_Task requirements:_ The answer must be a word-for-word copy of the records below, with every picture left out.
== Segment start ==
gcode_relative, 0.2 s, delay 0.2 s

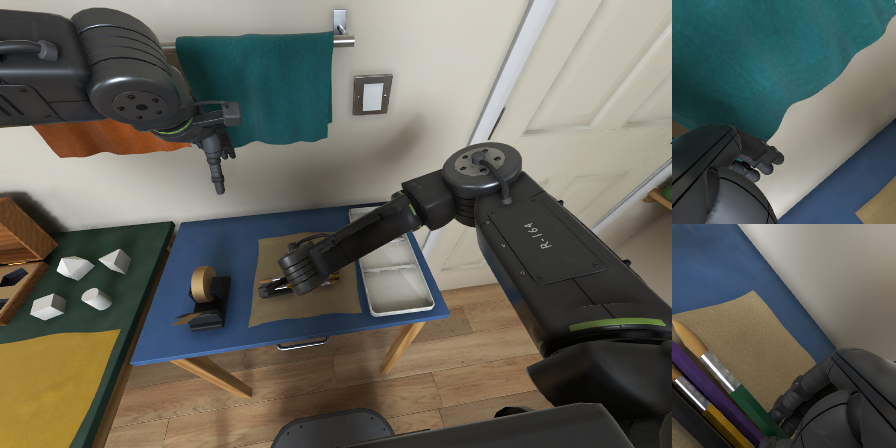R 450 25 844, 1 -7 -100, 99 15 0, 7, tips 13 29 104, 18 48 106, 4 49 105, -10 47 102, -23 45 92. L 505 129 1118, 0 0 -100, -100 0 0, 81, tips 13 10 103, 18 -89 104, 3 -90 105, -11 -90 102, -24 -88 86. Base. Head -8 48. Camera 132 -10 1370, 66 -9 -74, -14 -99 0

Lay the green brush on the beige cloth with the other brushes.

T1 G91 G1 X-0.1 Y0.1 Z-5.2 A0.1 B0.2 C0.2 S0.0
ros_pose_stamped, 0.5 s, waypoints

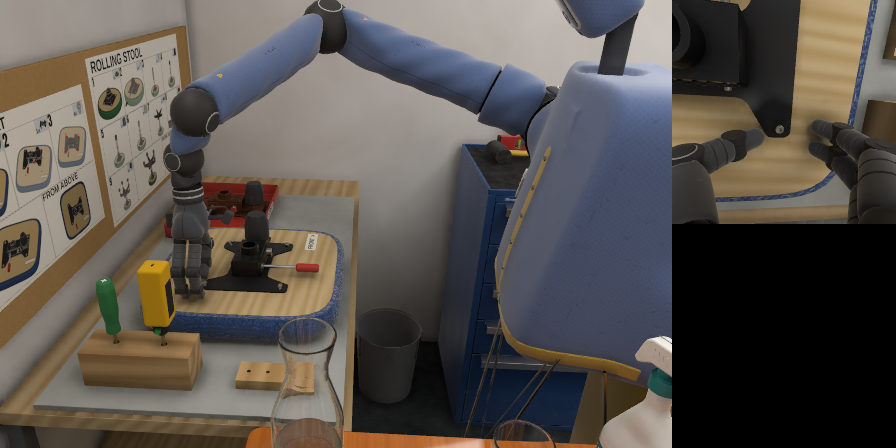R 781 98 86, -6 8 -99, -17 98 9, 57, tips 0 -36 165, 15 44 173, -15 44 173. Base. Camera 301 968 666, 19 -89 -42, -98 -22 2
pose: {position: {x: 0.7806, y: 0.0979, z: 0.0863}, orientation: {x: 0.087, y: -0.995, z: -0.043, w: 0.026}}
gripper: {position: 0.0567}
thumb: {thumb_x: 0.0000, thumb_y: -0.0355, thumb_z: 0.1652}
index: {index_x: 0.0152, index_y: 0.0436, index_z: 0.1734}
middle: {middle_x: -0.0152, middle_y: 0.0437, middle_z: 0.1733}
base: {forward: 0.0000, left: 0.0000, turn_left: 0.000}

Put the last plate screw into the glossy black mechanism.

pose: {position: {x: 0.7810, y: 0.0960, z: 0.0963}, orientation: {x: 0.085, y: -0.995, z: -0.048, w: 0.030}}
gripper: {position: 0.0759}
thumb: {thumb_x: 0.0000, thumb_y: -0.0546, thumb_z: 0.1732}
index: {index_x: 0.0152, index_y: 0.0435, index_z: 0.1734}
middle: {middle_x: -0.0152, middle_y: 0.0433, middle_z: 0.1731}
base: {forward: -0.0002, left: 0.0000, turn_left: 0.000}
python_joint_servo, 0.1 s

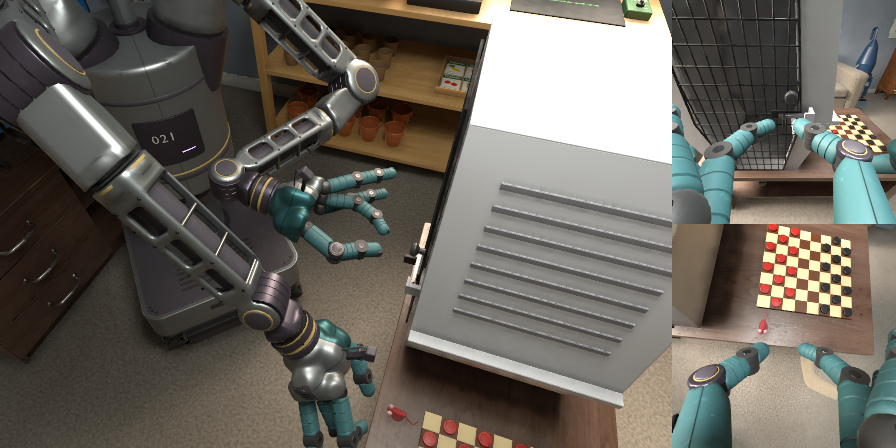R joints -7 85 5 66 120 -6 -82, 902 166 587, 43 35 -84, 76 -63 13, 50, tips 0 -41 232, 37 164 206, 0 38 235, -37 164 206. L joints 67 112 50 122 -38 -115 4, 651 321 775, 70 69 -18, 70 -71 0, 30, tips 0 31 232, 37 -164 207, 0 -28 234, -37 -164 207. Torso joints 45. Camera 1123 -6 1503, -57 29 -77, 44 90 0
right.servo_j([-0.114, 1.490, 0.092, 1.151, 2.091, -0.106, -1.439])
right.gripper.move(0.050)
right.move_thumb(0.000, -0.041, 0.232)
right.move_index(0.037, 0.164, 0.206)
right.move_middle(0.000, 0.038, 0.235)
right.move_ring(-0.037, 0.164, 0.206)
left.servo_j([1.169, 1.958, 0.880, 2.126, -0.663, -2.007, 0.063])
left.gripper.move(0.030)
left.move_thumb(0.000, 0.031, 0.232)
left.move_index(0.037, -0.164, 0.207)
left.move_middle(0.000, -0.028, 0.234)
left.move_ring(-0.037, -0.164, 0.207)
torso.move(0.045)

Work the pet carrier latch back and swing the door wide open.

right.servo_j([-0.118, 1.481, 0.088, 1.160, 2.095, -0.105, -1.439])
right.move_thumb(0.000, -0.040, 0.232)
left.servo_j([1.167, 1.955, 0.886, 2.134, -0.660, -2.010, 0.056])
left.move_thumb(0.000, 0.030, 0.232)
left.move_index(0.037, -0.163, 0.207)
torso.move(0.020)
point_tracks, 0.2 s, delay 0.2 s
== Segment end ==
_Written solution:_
gcode_relative, 0.2 s, delay 0.2 s

R 450 25 844, 1 -7 -100, 99 15 0, 7, tips 13 29 104, 18 48 106, 4 49 105, -10 47 102, -23 45 92. L 505 129 1118, 0 0 -100, -100 0 0, 81, tips 13 10 103, 18 -89 104, 3 -90 105, -11 -90 102, -24 -88 86. Base. Head -8 48. Camera 132 -10 1370, 66 -9 -74, -14 -99 0

Lay the green brush on the beige cloth with the other brushes.

T1 G91 G1 X-0.1 Y0.1 Z-5.2 A0.1 B0.2 C0.2 S0.0
ros_pose_stamped, 0.5 s, waypoints

R 781 98 86, -6 8 -99, -17 98 9, 57, tips 0 -36 165, 15 44 173, -15 44 173. Base. Camera 301 968 666, 19 -89 -42, -98 -22 2
pose: {position: {x: 0.7806, y: 0.0979, z: 0.0863}, orientation: {x: 0.087, y: -0.995, z: -0.043, w: 0.026}}
gripper: {position: 0.0567}
thumb: {thumb_x: 0.0000, thumb_y: -0.0355, thumb_z: 0.1652}
index: {index_x: 0.0152, index_y: 0.0436, index_z: 0.1734}
middle: {middle_x: -0.0152, middle_y: 0.0437, middle_z: 0.1733}
base: {forward: 0.0000, left: 0.0000, turn_left: 0.000}

Put the last plate screw into the glossy black mechanism.

pose: {position: {x: 0.7810, y: 0.0960, z: 0.0963}, orientation: {x: 0.085, y: -0.995, z: -0.048, w: 0.030}}
gripper: {position: 0.0759}
thumb: {thumb_x: 0.0000, thumb_y: -0.0546, thumb_z: 0.1732}
index: {index_x: 0.0152, index_y: 0.0435, index_z: 0.1734}
middle: {middle_x: -0.0152, middle_y: 0.0433, middle_z: 0.1731}
base: {forward: -0.0002, left: 0.0000, turn_left: 0.000}
python_joint_servo, 0.1 s

R joints -7 85 5 66 120 -6 -82, 902 166 587, 43 35 -84, 76 -63 13, 50, tips 0 -41 232, 37 164 206, 0 38 235, -37 164 206. L joints 67 112 50 122 -38 -115 4, 651 321 775, 70 69 -18, 70 -71 0, 30, tips 0 31 232, 37 -164 207, 0 -28 234, -37 -164 207. Torso joints 45. Camera 1123 -6 1503, -57 29 -77, 44 90 0
right.servo_j([-0.114, 1.490, 0.092, 1.151, 2.091, -0.106, -1.439])
right.gripper.move(0.050)
right.move_thumb(0.000, -0.041, 0.232)
right.move_index(0.037, 0.164, 0.206)
right.move_middle(0.000, 0.038, 0.235)
right.move_ring(-0.037, 0.164, 0.206)
left.servo_j([1.169, 1.958, 0.880, 2.126, -0.663, -2.007, 0.063])
left.gripper.move(0.030)
left.move_thumb(0.000, 0.031, 0.232)
left.move_index(0.037, -0.164, 0.207)
left.move_middle(0.000, -0.028, 0.234)
left.move_ring(-0.037, -0.164, 0.207)
torso.move(0.045)

Work the pet carrier latch back and swing the door wide open.

right.servo_j([-0.118, 1.481, 0.088, 1.160, 2.095, -0.105, -1.439])
right.move_thumb(0.000, -0.040, 0.232)
left.servo_j([1.167, 1.955, 0.886, 2.134, -0.660, -2.010, 0.056])
left.move_thumb(0.000, 0.030, 0.232)
left.move_index(0.037, -0.163, 0.207)
torso.move(0.020)
point_tracks, 0.2 s, delay 0.2 s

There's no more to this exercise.